The Utah Jazz Are Too Good to Tank

We came into the season well aware that a handful of teams had no plans to compete for the playoffs, and nobody's intentions were clearer than the Utah Jazz's.

In June, the second-winningest head coach in franchise history, Quin Snyder, basically said "thanks, but no thanks" to the two years remaining on his contract. When Utah subsequently traded four starters (including two All-Stars) for a haul focused on future draft picks, you got the feeling that Snyder knew of the impending rebuild and had decided a year off sounded better than presiding over a 17-win season.

What remains of the strip-mined Jazz roster clearly feels differently. These guys aren't taking a single second off, let alone a full year.

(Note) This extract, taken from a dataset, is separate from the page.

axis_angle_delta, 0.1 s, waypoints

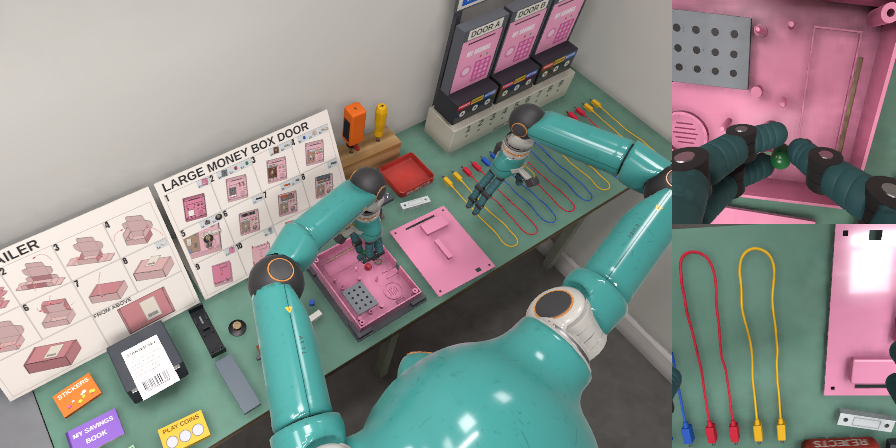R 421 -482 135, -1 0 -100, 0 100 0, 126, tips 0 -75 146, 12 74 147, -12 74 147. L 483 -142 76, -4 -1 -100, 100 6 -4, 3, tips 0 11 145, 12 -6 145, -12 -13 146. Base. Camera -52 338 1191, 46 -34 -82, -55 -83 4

The Rudy Gobert trade returned several rotation-caliber pieces, led by the relentless Jarred Vanderbilt, sharpshooter Malik Beasley and rookie defensive ace Walker Kessler. The deal that sent Donovan Mitchell to the Cleveland Cavaliers returned bucket-hunter extraordinaire Collin Sexton and apparent star Lauri Markkanen.

Those five players, plus Kelly Olynyk, another trade acquisition, have all averaged significant minutes this season, with Vanderbilt, Olynyk and Markkanen joining holdovers Jordan Clarkson and Mike Conley in the starting five. Collectively, they've produced a result no one—not Utah's fans, not the broader NBA community and certainly not even the Jazz themselves—saw coming.

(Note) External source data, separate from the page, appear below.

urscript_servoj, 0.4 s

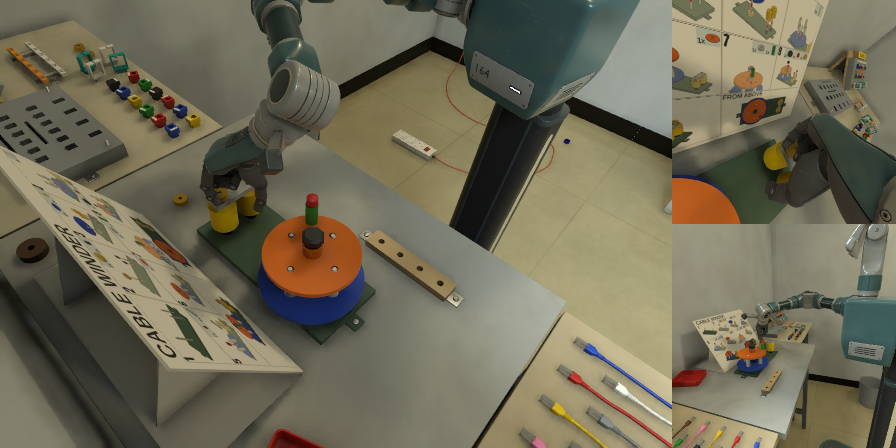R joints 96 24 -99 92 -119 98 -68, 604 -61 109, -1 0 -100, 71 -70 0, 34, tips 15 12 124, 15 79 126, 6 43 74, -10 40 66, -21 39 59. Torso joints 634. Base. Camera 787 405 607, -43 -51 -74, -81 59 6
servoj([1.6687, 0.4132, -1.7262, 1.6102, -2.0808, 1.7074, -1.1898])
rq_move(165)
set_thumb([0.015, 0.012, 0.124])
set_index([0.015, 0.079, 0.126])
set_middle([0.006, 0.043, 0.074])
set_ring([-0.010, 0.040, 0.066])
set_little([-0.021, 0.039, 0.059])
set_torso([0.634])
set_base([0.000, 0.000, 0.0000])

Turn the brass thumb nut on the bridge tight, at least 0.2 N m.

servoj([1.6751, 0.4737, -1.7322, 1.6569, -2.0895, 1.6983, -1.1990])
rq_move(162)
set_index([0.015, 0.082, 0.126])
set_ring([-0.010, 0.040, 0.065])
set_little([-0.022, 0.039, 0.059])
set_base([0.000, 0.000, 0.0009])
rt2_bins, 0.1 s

Utah hammered the theoretically contending Denver Nuggets in their opener and then even more shockingly went into Minnesota and bested Gobert's Minnesota Timberwolves in overtime. Everyone's early-season darling New Orleans Pelicans went down next, and the Jazz were suddenly 3-0—an absurd mark for a team that many saw as front-runners in the race to the bottom of the standings.

We can pump the brakes on an 82-0 campaign; Utah fell to the more effectively tanking Houston Rockets and will absolutely sell off its many remaining quality pieces for future assets, perhaps in a hurry if the wins keep coming in larger-than-anticipated quantities. But still, Utah playing sound, respectable ball is a reminder that the best-laid front-office blueprints to tank can run into problems when the players don't go along with the plan. And perhaps the even more intriguing takeaway is the Jazz got so much valuable talent in addition to all the picks they coveted that they could win the Gobert and Mitchell trades a second time.

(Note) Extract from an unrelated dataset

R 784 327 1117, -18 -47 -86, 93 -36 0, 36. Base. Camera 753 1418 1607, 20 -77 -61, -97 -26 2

Maybe Markkanen and Vanderbilt are keepers, and Sexton got a four-year, $71 million contract upon arrival as part of the sign-and-trade agreement. But so many of the other players who came over in Utah's flurry of offseason action could be flipped again. In the end, the most surprising thing of all is that while everyone agreed the Jazz won their blockbuster trades, nobody realized just how extreme those victories were.

The Jazz can't rebound to save their lives, and opponents will eventually stop hitting threes at a clip that roughly equates to Russell Westbrook's career percentage. But these guys are playing hard, forcing loads of turnovers and generally operating as if winning is still the point.